A remote endpoint can be used as follows:
using System;
using VDS.RDF;
using VDS.RDF.Query;
public class SparqlRemoteEndpointExample
{
public static void Main(String[] args)
{
//Define a remote endpoint
//Use the DBPedia SPARQL endpoint with the default Graph set to DBPedia
SparqlRemoteEndpoint endpoint = new SparqlRemoteEndpoint(new Uri("http://dbpedia.org/sparql"), "http://dbpedia.org");
//Make a SELECT query against the Endpoint
SparqlResultSet results = endpoint.QueryWithResultSet("SELECT DISTINCT ?Concept WHERE {[] a ?Concept}");
foreach (SparqlResult result in results)
{
Console.WriteLine(result.ToString());
}
//Make a DESCRIBE query against the Endpoint
IGraph g = endpoint.QueryWithResultGraph("DESCRIBE ");
foreach (Triple t in g.Triples)
{
Console.WriteLine(t.ToString());
}
}
}
Native Query
We use the term native query to refer to queries where you utilise the SPARQL implementation of other Triple Stores directly. This feature is provided by classes which implement the INativelyQueryableStore
interface, we now provide support for doing this with any of the supported backing Stores. If you take a look at the Working with Triple Stores page you'll see an example of using the PersistentTripleStore
class to query any of our supported stores.

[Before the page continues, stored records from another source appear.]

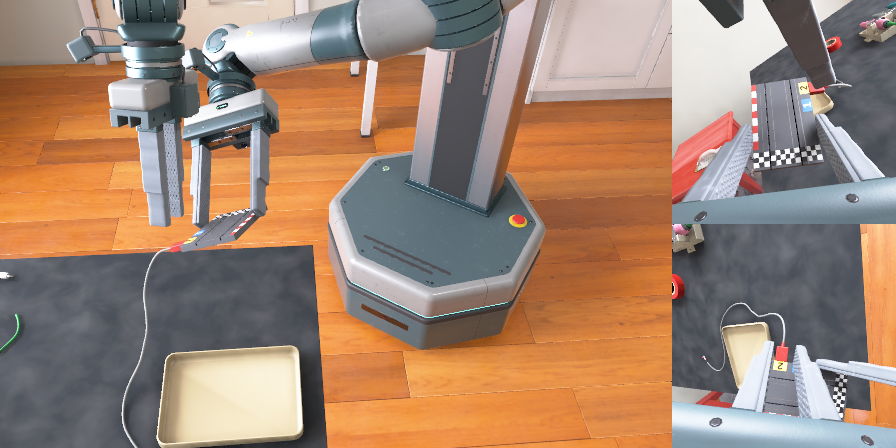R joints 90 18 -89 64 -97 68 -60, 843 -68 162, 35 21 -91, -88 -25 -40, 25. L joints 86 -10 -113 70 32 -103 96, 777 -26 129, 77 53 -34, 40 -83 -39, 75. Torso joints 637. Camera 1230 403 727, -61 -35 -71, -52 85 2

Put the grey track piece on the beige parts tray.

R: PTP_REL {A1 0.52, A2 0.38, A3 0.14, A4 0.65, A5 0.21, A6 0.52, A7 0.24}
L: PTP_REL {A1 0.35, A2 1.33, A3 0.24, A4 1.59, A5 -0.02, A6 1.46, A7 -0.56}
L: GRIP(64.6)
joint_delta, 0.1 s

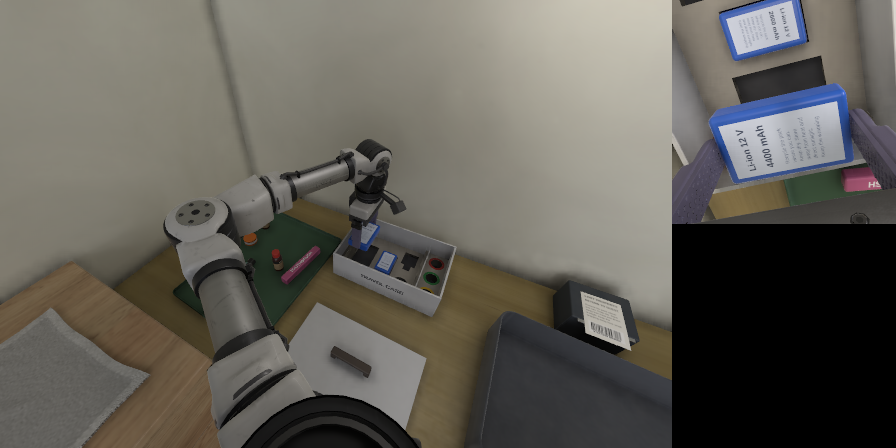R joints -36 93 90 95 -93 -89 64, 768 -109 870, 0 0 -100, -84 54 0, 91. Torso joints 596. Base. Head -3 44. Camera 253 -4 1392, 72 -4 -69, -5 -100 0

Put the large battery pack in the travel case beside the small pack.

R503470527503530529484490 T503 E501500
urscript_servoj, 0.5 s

Alternatively you can make a query direct to a store without using any abstractions simply by using an instance of the IQueryableStorage interface which most of our available IStorageProvider implementations also support, please see the Triple Store Integration page for an example of this.
Loading/Saving Results
A SparqlResultSet
may be loaded/saved using the ISparqlResultsReader and ISparqlResultsWriter interfaces respectively. These are functionally very similar to the IRdfReader
and IRdfWriter
interfaces described on the Reading RDF and Writing RDF pages.
A quick example is as follows:
using System;
using VDS.RDF;
using VDS.RDF.Query;
public class SaveLoadResultsExample
{
public static void Main(String[] args)
{
//Create endpoint and make our query
SparqlRemoteEndpoint endpoint = new SparqlRemoteEndpoint("http://dbpedia.org/sparql");
SparqlResultSet results = endpoint.QueryWithResultSet("SELECT DISTINCT ?type WHERE { ?s a ?type } LIMIT 100");
//Now save this to disk as SPARQL JSON
SparqlJsonWriter writer = new SparqlJsonWriter();
writer.Save(results, "example.srj");
//We can then read this pack in again
SparqlJsonReader reader = new SparqlJsonReader();
SparqlResultSet results2 = new SparqlResultSet();
reader.Load(results2, "example.srj");
}
}
Note that one important difference between reading SPARQL results versus reading RDF is that you cannot read SPARQL results into a non-empty result set - doing so results in an exception.